Hypothesis testing is a kind of statistical inference method.

Term	Meaning
Hypothesis	A claim to test
Null Hypothesis (\(H_0\))	Currently accepted value for a parameter(e.g diff = 0)
Alternative Hypothesis(\(H_a\))	The claims to be tested. \(H_0\) and \(H_a\) are mathematically opposites
Test Outcomes	Reject \(H_0\) or fail to reject \(H_0\)
Test Statistics	Statistics calculated from the data samples used to decide whether to reject \(H_0\)
Big/Small Sample	sample size -> inf / sample size is fixed, usually set threshold to 30
Central Limit Theorem	A theorem that indicates no matter what distribution the total population is, when sample size n is big enough, the average of a statistics of a sample \(\bar{X}\) follows a normal distribution N(\(\mu\), \(\frac{\sigma^2}{n}\)). This theorem allows implementation of T- test on average of continuous test statistics, like average salary of a department
Degree of Freedom	The number of samples(n) -1
Effect Size	The degree the test statistics differ from the accepted value
Significance Level(1-\(\alpha\))	A decided threshold of \(\alpha\). \(\alpha\) is the probability of rejecting \(H_ 0\) when \(H_ 0\) is ture(Type I Error)
Confidence Level	How confident we are to reject \(H_0\) (1-\(\alpha\))
p value	The probability that the observed statistics significance are caused by random factor
statistical power(\(1-\beta\))	\(\beta\) is the the probability of accepting \(H_ 0\) when \(H_ 0\) is False(Type II Error). Typically we need the power of a test to be greater than 80%
Confidence Interval	With \(\alpha\) as significance level, \(\theta\) as test statistics, if \(P\{ \theta_n < \theta < \theta_m \} \ge 1-\alpha\), then we call \((\theta_n , \theta_m)\) the confidence interval of \(\theta\) uhder the significance level \(1-\alpha\)
One-tail Test/Two-tail Test	In one-tail test, the \(H_a\) has direction, so \(H_a\) would be like \(\mu > x\), and we only focus on one side of the rejection area in this case. While in two tail test, \(H_a\) would be like \(\mu \ne x\)
Rejection Area	Let the the area of PDF on \((-inf,z_1],[z_2,inf)] = \alpha\), then this area is called rejection area, \(b_0,b_1\) are called rejection boundaries, which are the z-score when the area one the left/right side is \(\frac{\alpha}{2}\). When the test statistics fall outside the rejection boundaries, we can reject \(H_0\) under the Level of Significance
MDE	The minimum detectable effect size of a experiment when \(1-\alpha\) and \(\beta\) is given. If detected effect size \(d < mde\), it might be caused by random factor, and we cannot reject \(H_ 0\)
PSB	Practical Significance Boundary

Power and Error

2. Basic Procedure of Hypothesis Testing

2.1 Propose Hypothesis

Clarify the null hypothesis and alternative hypothesis to test on

2.2 Test Type

2.3 Construct Test Statistics

For differential test, we usually want to test the difference between a parameter. In most case, we want to test the statistics based on a normal distribution. To do so, we would aggregate the measure though an additive way so that the parameter follows a normal distribution no matter what type of distribution the original measure follows. Thus, the parameter can should be concluded into 2 types: mean and ratio.
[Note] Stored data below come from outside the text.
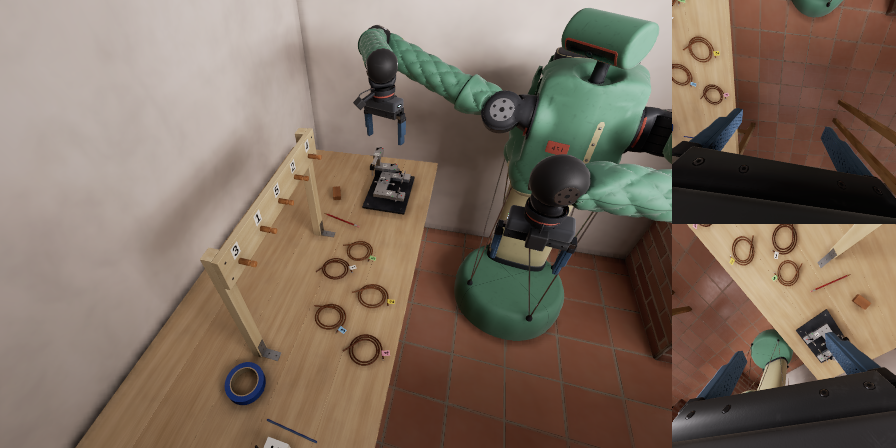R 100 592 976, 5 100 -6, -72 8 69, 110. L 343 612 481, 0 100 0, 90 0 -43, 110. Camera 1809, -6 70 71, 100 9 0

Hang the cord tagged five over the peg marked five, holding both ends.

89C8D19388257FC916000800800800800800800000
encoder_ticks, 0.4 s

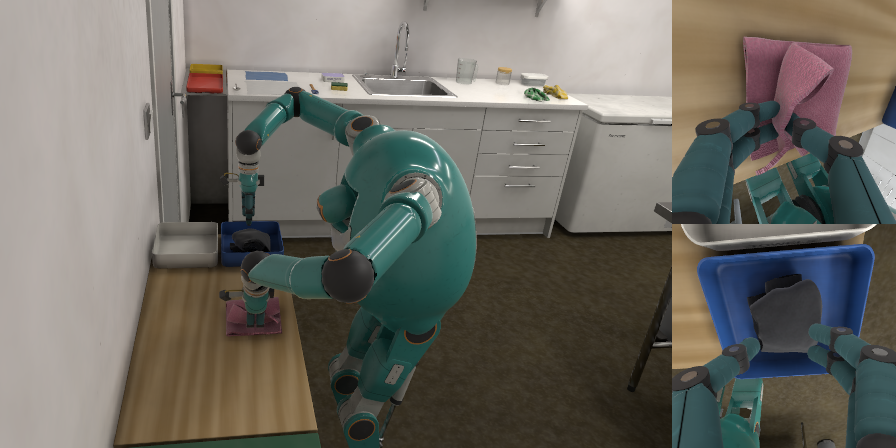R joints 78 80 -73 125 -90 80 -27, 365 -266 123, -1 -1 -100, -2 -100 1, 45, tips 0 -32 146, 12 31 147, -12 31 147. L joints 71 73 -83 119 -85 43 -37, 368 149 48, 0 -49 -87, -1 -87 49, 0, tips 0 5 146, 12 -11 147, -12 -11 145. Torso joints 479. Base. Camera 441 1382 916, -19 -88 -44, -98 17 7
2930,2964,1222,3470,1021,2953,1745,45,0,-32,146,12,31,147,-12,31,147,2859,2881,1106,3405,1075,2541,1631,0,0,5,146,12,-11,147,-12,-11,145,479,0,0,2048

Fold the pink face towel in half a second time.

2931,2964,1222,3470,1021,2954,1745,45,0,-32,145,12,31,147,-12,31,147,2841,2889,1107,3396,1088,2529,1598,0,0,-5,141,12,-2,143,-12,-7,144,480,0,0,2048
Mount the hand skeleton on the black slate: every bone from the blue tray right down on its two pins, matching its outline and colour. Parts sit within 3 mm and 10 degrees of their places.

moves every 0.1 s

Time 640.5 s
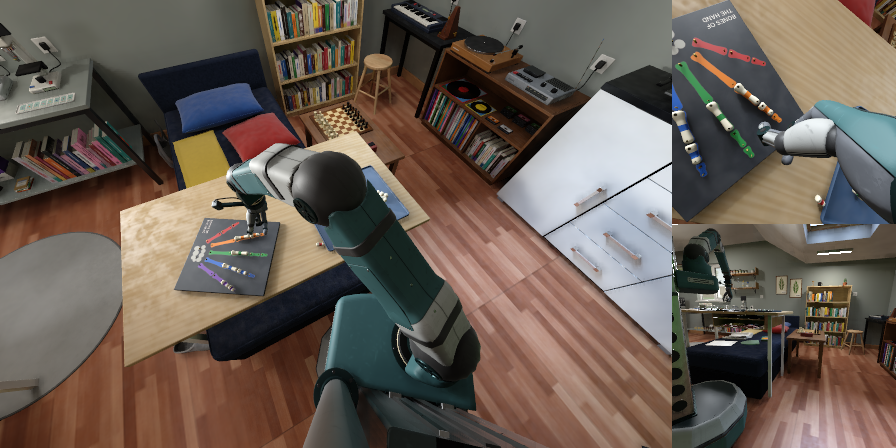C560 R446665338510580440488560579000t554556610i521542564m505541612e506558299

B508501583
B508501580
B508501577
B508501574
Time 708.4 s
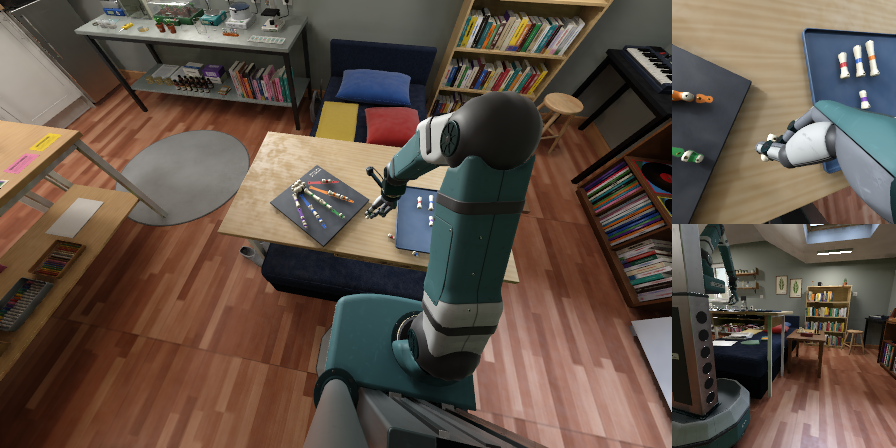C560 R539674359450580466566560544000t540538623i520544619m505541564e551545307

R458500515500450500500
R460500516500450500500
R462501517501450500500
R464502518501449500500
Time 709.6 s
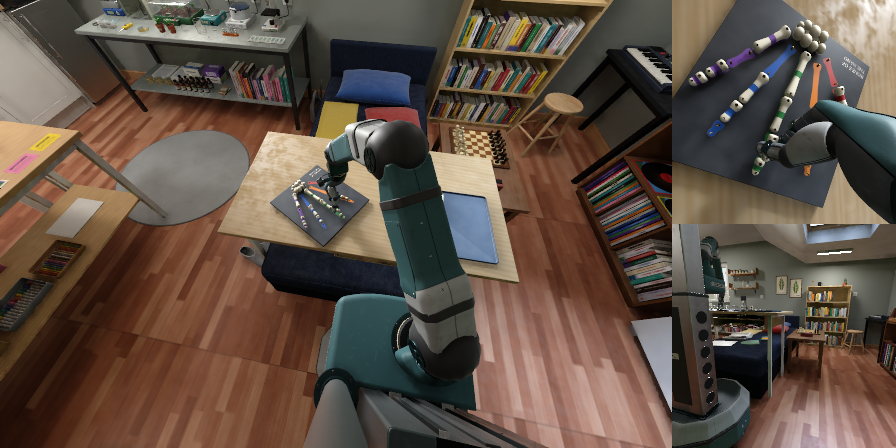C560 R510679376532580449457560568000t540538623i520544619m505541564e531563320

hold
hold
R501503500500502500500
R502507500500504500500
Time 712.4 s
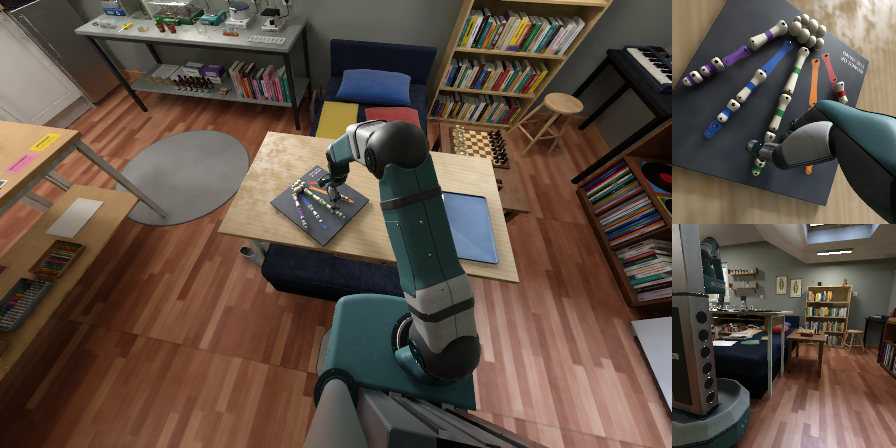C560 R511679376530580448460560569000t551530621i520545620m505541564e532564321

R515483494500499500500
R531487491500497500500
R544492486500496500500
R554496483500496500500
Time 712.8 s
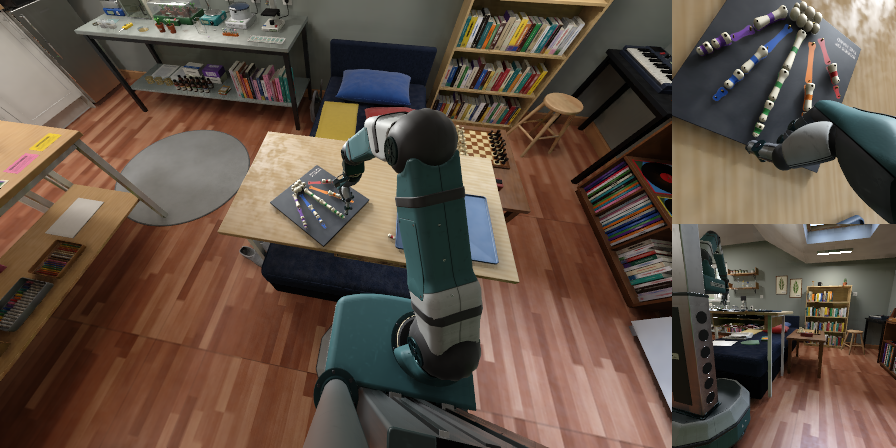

Since the parameter follows the normal distribution, we can construct the test statistics through Cohen's d: \[ d = \frac{(\theta_1-\hat{\theta_1})-(\theta_2-\hat{\theta_2})}{\sigma_{SE,pooled}} \] where \(\sigma_{SE}\) measures the variance of a parameters \(V[\theta]\).

For a mean test, \(\theta\) is a mean \(\bar{ X }\) \[ V[\bar{X}] = V[\frac{(X_1+X_2+...X_n)}{n}] = \frac{1}{n^2}\sum_i^nV[X_i]=\frac{1}{n}V[X_i] = \frac{\sigma^2_X}{n} \] For a ratio test, \(\theta\) is a ratio R \[ V[R] = V[\frac{B_1+B_2+...+B_n}{n}] = \frac{1}{n^2}\sum_i^nV[B_i]=\frac{1}{n}p(1-p) \] The calculation of pooled standard error would be discussed in the following sections

For ratio test, there's also another way to construct the test statistics called Cohen's h: \[ h = 2(arcsin \sqrt{p1} - arcsin\sqrt{p2}) \] For the correlation test between categorical variable, we can use Cramer's V to construct the test statistics \[ V = \sqrt{\frac{\chi^2/n}{min(c- 1,r-1)}} \]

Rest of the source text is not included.